Rabbi Zedek invited me to say the Shema, so you are really stealing
from him.  It helped, because I don't always "do" silent prayer well.

> Did you dress up on mikveh day?

I think I wore jeans.  Because you are getting undressed, taking
another shower, then getting dressed again.  I was so anxious to be
with my friends, that I barely dried off.  If I'd had to put hose
on.... it would have been a disaster.

> What was your beit din like? What did they ask you? Were you all
> seated around a table or were you before them or what?

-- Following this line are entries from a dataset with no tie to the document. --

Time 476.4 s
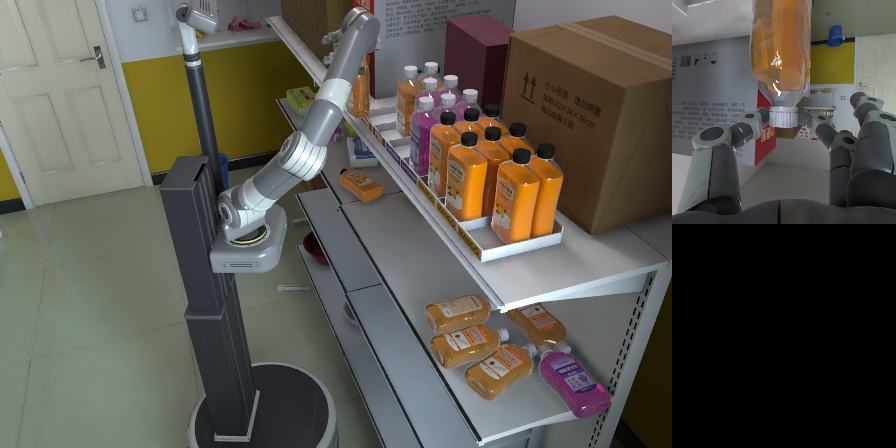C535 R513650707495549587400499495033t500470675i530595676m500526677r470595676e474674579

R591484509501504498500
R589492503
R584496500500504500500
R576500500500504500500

They teased each other about their hebrew handwriting.   The hardest
question was, "Who isn't taking this well?"  And talking about the
bumps in the road.  You know the answers, they are asking your heart,
not jewish trivia questions.  Reread your conversion essay--they will
have all read it.

> What (if anything) would you have wanted to do
> differenty at your mikveh or beit din or shul
> ceremony?

There is very little I would change.  I was so blessed with support,
that I focused on people who were with me and not people who were
absent. I would make sure to wear flats and not high heels--you do
have to carry the torah.  And make sure the rabbi knows if you want to
speak.  Rabbi Z forgot and I had to muscle my way up to the bimah to
say my words.

I think it was all perfect and the way it needed to happen.  I'm glad
I did this as a single woman, I think it was something I needed to do
on my own.  Had I been asked to convert it would have been a
dealbreaker instead of a wonderful journey.

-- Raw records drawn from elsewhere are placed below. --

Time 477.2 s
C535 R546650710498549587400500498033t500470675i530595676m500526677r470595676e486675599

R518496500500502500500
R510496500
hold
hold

links: digg this    del.icio.us    technorati    




1. Naked Eye left...
Friday, 21 July 2006 10:31 pm :: http://www.shoshanah-says.com

This was a very moving essay, Leah. I always remember My first Mikveh (now in Israel, to be clear, but at our local Orthodox shul) was so inspiring. I literally emerged from the water as a Jew ... Even though, I was 'already' one all those years. It was sort of like being the the girl/guy who hangs around the Sorority House, goes to the parties, but never quite got around to officially pledging. Well I guess I can wear the colours and sport the Greek Letters, I have long since officially pledged. (Now how the Rabbi and Beit Din figure in as "Pledge Directors" and fellow Greek brethren is another story... but you get the idea.


2. YoelBA left...
Sunday, 20 August 2006 7:47 pm :: http://LettersFromShilo.blogspot.com

I remember that I was very calm, almost "distanced" from the entire Tivilah (immersion) experience. The one thing that took me by surprise was when I climbed out of the mikve ... all of a sudden I felt as if I had some sort of unseen heavy weight bearing down on my shoulders. It was totally unanticipated. I remember that I actually stumbled on the steps as I climbed out and very quickly sat on the wooden bench until I could adjust to this new sensation.

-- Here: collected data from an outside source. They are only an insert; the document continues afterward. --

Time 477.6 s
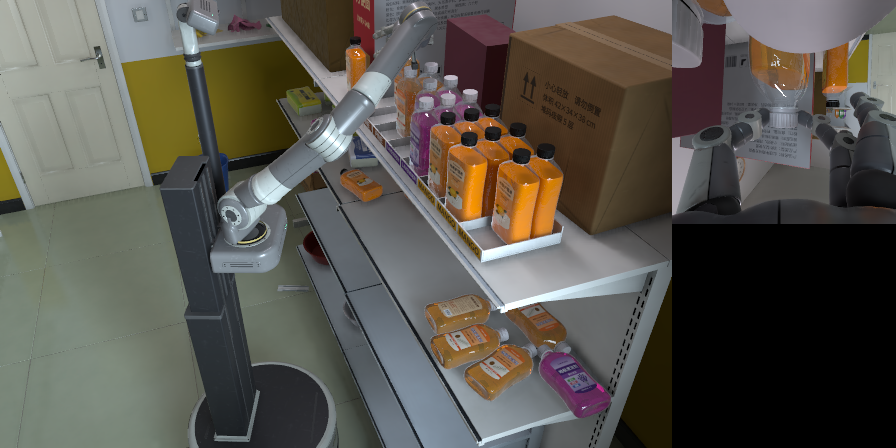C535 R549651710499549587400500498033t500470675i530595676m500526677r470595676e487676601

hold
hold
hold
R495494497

Looking back in retrospect I think the reality of the life-long obligations that until that moment had been an "intellectual exercise" finally came home - at least to my sub-concious mind. My concious mind took many many more months until I truly appreciated what I had done - perhaps even years?


3. Rachel left...
Friday, 29 August 2008 7:42 pm

Leah, I stumbled upon your entry and I find it disgusting that you display zero respect for the process of conversion by using coarse language and discussing your sex life. Didn't your rabbi teach you the virtues of a Jewish woman?